この状態は、一般的に「黄体依存症(存続症)」「ハルバン症候群」などと呼ばれることもありますが、これらは医学用語ではなく、原因も明らかになっていません。
また、生理のような出血が見られたあとも、基礎体温がはっきりと下がらない、日によってバラバラであるといった場合は、子宮外妊娠や流産の可能性も考えられます。
この場合、妊娠検査薬を試しても陰性が出るか、判定時間を大幅に過ぎてからうっすら陽性になるケースもあるので、自己判断は難しいかもしれません。

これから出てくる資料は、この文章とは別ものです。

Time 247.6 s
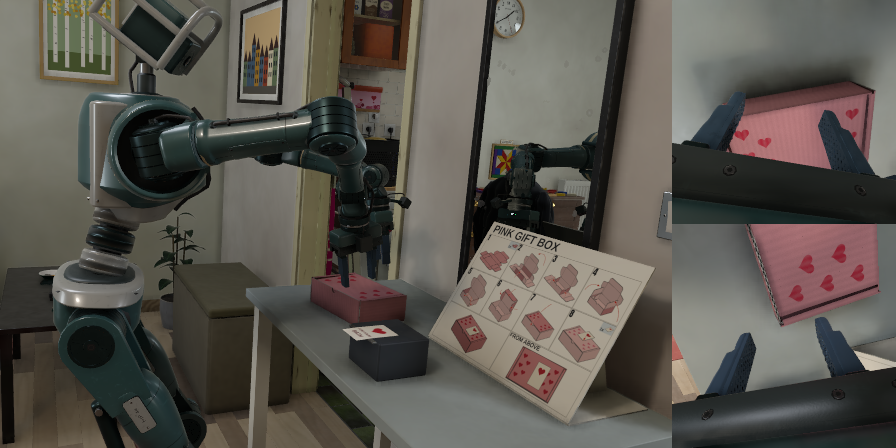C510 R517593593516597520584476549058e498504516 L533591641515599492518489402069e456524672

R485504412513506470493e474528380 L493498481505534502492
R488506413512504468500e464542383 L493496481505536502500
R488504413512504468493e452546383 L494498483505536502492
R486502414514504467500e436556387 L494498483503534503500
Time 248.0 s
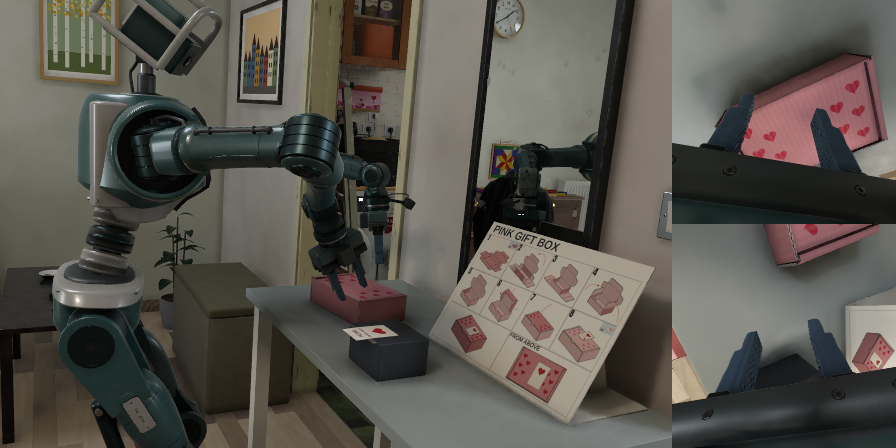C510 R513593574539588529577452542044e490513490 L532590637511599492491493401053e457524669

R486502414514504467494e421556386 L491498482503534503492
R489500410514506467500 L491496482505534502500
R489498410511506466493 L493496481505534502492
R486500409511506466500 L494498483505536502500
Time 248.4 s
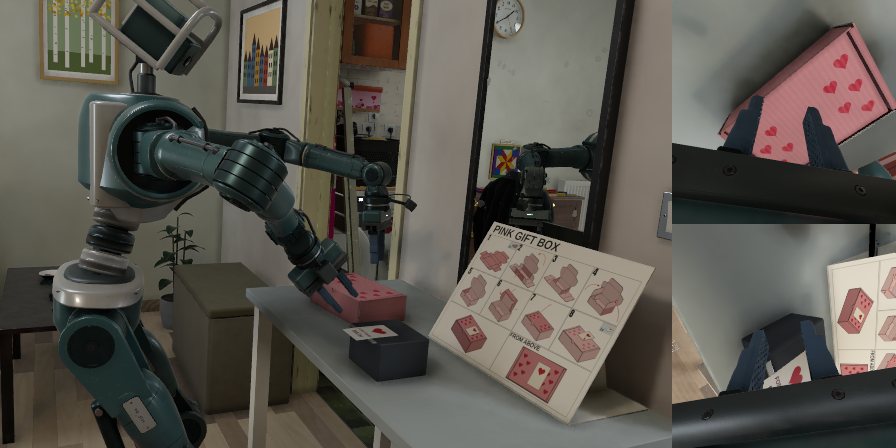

いずれにしても、生理がいつまでもだらだらと終わらない、生理が来たあとの基礎体温の動きがいつもと違う、腹痛があるなど気になる症状があるときは、基礎体温表を持って婦人科を受診し、一度検査を受けましょう。
高温期が長いのは何かの病気かも?
高温期が長く続き、なかなか下がらないという場合、もしかすると感染症にかかっていたり、自律神経が乱れていたり、甲状腺機能に異常があったりして、平熱そのものが上がっていることも考えられます。
基礎体温の変化だけでなく、動悸がする、体がだるい、手足が震えるといった体調不良があるときは、まず内科を受診し、検査を受けましょう。
高温期が長いときはリラックスした毎日を
高温期が長い場合、真っ先に妊娠の可能性を考える人が多いと思いますが、あまり早い時期に検査薬を使うと正しい判定結果が得られないので、生理予定日の1週間後まで落ち着いて待ちましょう。

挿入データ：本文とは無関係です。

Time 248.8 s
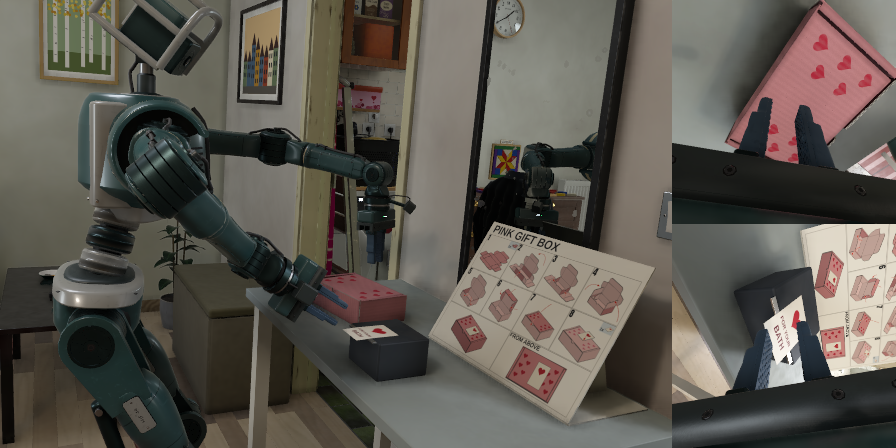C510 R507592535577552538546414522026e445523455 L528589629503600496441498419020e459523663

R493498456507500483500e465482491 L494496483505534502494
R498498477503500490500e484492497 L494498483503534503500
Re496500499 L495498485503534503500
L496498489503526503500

妊娠しておらず、生理が来ても高温期が続く場合、ホルモンの過剰分泌が原因かもしれません。ただし、基礎体温は体調や環境の変化などによって不安定になることもあるので、他に身体的な症状がなければ、2~3周期ほど記録をつけて様子を見たうえで婦人科を受診することをおすすめします。
特に妊活中の人は、生理周期や基礎体温の変動に対して敏感になると思いますが、ストレスを溜めすぎないよう、できるだけリラックスして過ごせるといいですね。